那时候不管红星四场还是红星一牧场,人们搞劳动竞赛,不管割麦子、割豌豆,就是在地的那头放一双手套或是一条毛巾,只要先割到头的就得奖,这就是最高荣誉,奖品就是一双手套或一条毛巾,在人们眼里那是最高荣誉,为了这个最高荣誉,人们拼着命去追求。那时的人们不比吃穿,比的是谁的荣誉多。这就是“兵团精神”的体现。当时的工资标准是36.96元,只要一听说36.96元,就知道是兵团人。当时住的全是“地窝子”,既潮湿又阴冷,一下雨里面全是水。肉食一个月吃上一回就不错了,清油一个月供应二两,大人孩子一大堆,没有油吃,就只好把二两油倒进锅里烧开,再把咸盐倒进去,油掺到盐里面,以后做饭油也有了盐也有了。走的路全是碱土窝,天晴一身土,雨天两腿泥。
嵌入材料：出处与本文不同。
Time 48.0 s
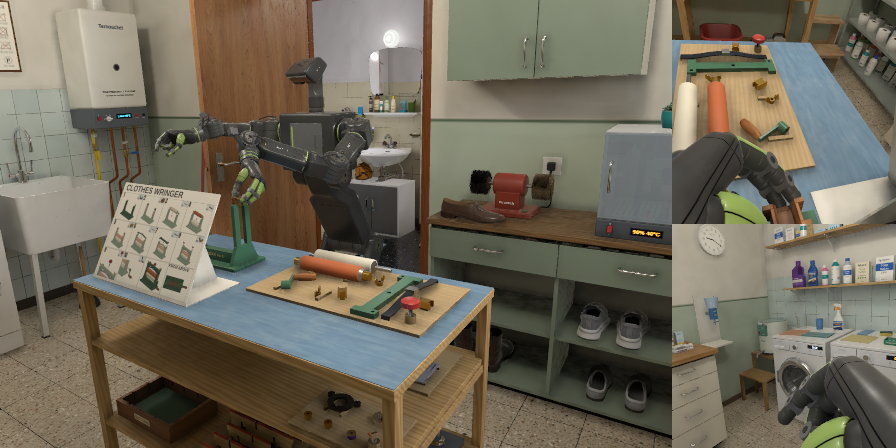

现在团场的建设有了很大的变化,连队职工群众住的是砖房,柏油路通到家门口,下地干活骑的是摩托车,走亲串友、上哈密坐的是私家小汽车,吃的是鸡鸭鱼、新鲜蔬菜常年有。家电设施样样齐全。特别是场部的城镇化建设面目一新,住的是楼房,供暖、供水、供电什么都齐全。街道柏油化、亮化,绿树成林,店铺超市齐全要啥有啥,有健身广场,文化活动中心,医院、学校、交通和城市一样。道路是出门不湿脚不沾土,这样的生活环境真是太好了。

我们是兵团人,就要了解我们兵团的创业史、发展史,知道我们的老军垦、老同志是怎么用汗水换来了今天的幸福生活。我们一定要知道感恩,更要明白我们兵团人肩负的历史使命。我们是新疆屯垦戍边历史长河中的接力者、传承者,就是要知道昨天,珍惜今天,并用我们辛勤的劳动创造更加美好的明天。